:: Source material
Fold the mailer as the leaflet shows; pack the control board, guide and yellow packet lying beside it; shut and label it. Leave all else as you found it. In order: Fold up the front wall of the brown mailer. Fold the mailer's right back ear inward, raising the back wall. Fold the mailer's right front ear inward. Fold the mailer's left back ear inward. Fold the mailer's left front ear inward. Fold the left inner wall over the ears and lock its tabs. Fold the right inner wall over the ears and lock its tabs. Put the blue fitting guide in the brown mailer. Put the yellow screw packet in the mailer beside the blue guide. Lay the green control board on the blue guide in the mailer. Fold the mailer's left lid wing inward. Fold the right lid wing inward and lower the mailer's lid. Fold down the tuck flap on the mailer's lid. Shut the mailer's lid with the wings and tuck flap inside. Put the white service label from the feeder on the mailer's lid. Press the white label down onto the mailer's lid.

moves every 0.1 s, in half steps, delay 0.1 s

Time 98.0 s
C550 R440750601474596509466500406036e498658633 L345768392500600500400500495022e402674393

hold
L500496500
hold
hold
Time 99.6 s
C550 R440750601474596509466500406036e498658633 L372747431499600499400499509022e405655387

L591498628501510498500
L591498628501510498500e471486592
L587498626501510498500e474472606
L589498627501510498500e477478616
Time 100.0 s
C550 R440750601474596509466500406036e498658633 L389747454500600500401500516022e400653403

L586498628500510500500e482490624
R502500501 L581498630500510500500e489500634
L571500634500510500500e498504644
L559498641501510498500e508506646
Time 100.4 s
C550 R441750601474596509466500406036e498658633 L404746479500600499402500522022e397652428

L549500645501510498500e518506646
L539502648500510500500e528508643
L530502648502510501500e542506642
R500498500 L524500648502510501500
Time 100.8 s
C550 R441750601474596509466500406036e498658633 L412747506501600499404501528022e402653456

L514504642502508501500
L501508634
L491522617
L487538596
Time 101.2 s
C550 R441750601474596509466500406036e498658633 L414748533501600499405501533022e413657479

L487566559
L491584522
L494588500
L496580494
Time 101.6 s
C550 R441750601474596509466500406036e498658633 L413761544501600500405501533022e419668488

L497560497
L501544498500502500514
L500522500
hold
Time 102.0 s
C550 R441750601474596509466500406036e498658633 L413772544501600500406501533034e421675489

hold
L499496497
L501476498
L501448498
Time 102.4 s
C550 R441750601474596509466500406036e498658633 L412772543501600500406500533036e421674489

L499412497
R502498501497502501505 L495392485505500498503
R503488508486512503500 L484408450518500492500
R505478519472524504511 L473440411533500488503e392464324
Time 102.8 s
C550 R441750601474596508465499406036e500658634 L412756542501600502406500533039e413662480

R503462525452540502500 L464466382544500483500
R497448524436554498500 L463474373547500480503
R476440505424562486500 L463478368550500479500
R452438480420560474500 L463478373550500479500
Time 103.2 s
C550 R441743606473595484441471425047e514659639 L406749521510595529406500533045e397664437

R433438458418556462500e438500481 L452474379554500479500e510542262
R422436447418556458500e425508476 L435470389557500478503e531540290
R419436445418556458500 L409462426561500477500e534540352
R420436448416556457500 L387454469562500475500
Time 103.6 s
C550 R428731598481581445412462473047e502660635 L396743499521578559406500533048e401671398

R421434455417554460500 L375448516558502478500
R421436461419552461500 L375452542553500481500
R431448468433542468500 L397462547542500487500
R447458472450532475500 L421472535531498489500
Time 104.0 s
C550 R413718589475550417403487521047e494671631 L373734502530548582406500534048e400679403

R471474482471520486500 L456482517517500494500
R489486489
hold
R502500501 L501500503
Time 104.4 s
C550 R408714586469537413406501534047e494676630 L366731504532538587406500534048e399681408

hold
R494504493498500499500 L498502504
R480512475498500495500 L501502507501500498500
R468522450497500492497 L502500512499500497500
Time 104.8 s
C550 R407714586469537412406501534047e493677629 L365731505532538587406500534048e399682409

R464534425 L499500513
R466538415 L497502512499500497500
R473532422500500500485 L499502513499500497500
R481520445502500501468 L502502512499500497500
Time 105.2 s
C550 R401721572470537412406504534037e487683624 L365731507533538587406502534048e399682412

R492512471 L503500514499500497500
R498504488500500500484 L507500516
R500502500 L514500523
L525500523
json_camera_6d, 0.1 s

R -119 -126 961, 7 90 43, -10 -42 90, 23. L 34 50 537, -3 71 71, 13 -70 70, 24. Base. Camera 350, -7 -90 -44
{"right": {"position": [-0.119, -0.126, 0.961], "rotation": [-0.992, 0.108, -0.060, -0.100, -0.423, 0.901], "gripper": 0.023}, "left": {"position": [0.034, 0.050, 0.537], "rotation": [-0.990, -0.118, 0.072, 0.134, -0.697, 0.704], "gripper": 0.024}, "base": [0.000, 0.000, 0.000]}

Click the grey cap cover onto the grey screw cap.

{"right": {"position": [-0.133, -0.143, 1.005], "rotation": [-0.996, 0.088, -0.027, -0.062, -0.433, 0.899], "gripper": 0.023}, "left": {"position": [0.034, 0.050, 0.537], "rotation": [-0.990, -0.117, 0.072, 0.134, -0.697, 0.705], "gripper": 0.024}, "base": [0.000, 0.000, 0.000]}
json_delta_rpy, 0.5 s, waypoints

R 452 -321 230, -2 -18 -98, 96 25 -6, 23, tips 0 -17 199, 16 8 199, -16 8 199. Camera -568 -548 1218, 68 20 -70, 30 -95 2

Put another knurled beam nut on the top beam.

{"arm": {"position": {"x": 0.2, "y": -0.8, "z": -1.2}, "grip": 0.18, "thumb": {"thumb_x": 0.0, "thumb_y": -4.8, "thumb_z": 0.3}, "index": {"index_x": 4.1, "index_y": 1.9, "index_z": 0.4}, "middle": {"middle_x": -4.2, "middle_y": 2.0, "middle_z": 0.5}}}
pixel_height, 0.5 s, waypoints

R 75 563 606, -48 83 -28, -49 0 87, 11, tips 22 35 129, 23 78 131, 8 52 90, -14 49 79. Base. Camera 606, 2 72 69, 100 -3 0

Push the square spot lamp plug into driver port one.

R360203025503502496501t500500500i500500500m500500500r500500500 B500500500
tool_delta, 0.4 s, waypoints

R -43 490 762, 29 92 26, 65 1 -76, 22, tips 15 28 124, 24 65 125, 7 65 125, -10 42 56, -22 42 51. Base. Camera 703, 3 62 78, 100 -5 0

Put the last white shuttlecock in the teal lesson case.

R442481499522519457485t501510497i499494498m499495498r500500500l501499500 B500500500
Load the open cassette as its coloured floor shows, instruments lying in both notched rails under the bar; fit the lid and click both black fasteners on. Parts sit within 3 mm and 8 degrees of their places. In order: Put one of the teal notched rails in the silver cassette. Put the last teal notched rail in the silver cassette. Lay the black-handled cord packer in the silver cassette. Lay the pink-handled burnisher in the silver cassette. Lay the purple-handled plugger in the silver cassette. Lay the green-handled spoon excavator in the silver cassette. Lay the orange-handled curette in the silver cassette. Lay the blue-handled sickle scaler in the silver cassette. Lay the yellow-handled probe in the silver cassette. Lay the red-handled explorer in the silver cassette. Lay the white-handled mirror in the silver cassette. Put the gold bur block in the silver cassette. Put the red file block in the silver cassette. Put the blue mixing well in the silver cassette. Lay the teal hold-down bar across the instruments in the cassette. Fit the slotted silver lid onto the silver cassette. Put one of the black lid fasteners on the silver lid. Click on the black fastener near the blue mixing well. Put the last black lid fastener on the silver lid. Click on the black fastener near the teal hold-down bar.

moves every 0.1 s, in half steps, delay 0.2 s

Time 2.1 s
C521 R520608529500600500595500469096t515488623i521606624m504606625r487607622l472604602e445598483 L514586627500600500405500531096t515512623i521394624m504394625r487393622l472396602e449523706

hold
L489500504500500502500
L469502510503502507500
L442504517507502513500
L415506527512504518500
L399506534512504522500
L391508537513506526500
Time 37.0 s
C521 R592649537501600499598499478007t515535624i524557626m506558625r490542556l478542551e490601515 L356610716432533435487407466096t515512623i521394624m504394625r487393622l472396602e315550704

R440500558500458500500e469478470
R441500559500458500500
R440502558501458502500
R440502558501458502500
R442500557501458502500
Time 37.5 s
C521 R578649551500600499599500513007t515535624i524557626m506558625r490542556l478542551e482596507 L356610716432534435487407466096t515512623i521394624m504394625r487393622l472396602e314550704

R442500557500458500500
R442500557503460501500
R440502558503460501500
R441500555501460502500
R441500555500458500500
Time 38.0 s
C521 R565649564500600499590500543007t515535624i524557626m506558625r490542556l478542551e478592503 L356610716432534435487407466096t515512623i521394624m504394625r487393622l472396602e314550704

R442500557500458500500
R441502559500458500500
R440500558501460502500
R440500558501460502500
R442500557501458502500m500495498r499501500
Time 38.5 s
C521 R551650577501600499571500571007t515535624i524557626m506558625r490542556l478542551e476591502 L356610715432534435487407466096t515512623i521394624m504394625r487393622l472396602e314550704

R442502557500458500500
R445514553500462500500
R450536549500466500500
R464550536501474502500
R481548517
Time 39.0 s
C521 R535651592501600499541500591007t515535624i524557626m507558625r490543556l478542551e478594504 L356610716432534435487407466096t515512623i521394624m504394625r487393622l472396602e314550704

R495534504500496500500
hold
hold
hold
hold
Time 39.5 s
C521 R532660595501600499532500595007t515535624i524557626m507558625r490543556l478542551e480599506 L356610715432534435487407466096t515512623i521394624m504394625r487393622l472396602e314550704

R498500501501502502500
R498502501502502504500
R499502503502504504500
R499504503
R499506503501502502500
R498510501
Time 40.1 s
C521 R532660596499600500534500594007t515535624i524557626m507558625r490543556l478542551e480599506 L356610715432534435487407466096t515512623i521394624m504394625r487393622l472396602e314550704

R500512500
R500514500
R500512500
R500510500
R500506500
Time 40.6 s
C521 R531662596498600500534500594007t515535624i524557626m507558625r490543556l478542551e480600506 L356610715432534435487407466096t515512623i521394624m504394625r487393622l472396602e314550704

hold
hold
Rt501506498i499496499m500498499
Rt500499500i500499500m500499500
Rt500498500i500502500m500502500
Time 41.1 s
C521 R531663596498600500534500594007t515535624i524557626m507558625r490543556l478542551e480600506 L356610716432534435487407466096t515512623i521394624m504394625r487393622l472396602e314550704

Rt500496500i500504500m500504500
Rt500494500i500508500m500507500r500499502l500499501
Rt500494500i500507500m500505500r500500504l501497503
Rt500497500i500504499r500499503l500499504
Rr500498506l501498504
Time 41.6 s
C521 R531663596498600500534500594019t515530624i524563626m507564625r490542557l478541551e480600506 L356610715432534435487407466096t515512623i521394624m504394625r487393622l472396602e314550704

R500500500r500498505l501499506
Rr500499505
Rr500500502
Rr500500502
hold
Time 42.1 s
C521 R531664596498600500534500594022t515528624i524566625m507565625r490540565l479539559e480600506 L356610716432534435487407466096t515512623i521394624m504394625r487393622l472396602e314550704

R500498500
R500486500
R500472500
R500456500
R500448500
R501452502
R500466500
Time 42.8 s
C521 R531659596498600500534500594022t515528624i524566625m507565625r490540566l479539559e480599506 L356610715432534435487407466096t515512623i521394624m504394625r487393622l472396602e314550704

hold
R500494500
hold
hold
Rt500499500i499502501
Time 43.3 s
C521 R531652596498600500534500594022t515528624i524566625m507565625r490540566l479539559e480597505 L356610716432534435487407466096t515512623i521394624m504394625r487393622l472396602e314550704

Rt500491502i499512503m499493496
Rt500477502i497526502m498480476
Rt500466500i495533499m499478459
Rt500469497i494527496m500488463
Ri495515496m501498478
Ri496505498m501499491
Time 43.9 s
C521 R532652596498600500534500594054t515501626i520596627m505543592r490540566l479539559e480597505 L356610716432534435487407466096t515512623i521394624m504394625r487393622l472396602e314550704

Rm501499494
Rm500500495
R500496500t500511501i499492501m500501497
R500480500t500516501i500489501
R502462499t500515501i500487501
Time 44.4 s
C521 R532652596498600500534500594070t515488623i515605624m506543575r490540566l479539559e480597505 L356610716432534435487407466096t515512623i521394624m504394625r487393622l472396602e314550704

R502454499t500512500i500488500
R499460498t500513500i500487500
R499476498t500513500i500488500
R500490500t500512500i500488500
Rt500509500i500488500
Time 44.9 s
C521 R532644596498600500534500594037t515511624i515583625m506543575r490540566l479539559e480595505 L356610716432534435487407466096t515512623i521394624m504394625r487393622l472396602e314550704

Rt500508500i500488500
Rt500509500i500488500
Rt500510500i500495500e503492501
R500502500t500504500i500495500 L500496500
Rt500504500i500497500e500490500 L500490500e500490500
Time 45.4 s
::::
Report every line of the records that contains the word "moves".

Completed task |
moves every 0.1 s, in half steps, delay 0.1 s
moves every 0.1 s, in half steps, delay 0.2 s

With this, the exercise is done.